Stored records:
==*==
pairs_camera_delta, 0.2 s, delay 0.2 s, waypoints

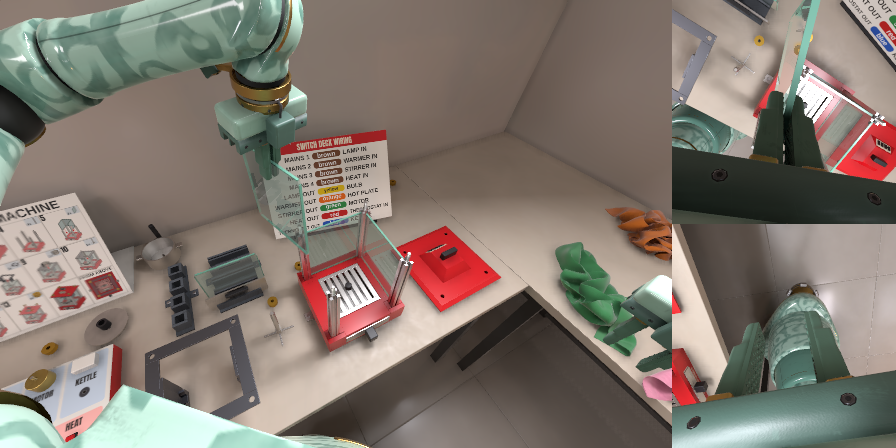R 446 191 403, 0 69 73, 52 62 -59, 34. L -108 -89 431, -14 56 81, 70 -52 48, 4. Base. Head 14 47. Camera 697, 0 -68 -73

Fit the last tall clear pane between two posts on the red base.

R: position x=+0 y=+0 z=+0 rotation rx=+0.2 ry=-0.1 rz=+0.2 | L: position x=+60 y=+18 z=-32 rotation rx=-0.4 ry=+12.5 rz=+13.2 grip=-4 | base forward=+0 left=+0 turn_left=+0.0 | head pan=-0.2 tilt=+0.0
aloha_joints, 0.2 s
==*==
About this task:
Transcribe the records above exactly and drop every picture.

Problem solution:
pairs_camera_delta, 0.2 s, delay 0.2 s, waypoints

R 446 191 403, 0 69 73, 52 62 -59, 34. L -108 -89 431, -14 56 81, 70 -52 48, 4. Base. Head 14 47. Camera 697, 0 -68 -73

Fit the last tall clear pane between two posts on the red base.

R: position x=+0 y=+0 z=+0 rotation rx=+0.2 ry=-0.1 rz=+0.2 | L: position x=+60 y=+18 z=-32 rotation rx=-0.4 ry=+12.5 rz=+13.2 grip=-4 | base forward=+0 left=+0 turn_left=+0.0 | head pan=-0.2 tilt=+0.0
aloha_joints, 0.2 s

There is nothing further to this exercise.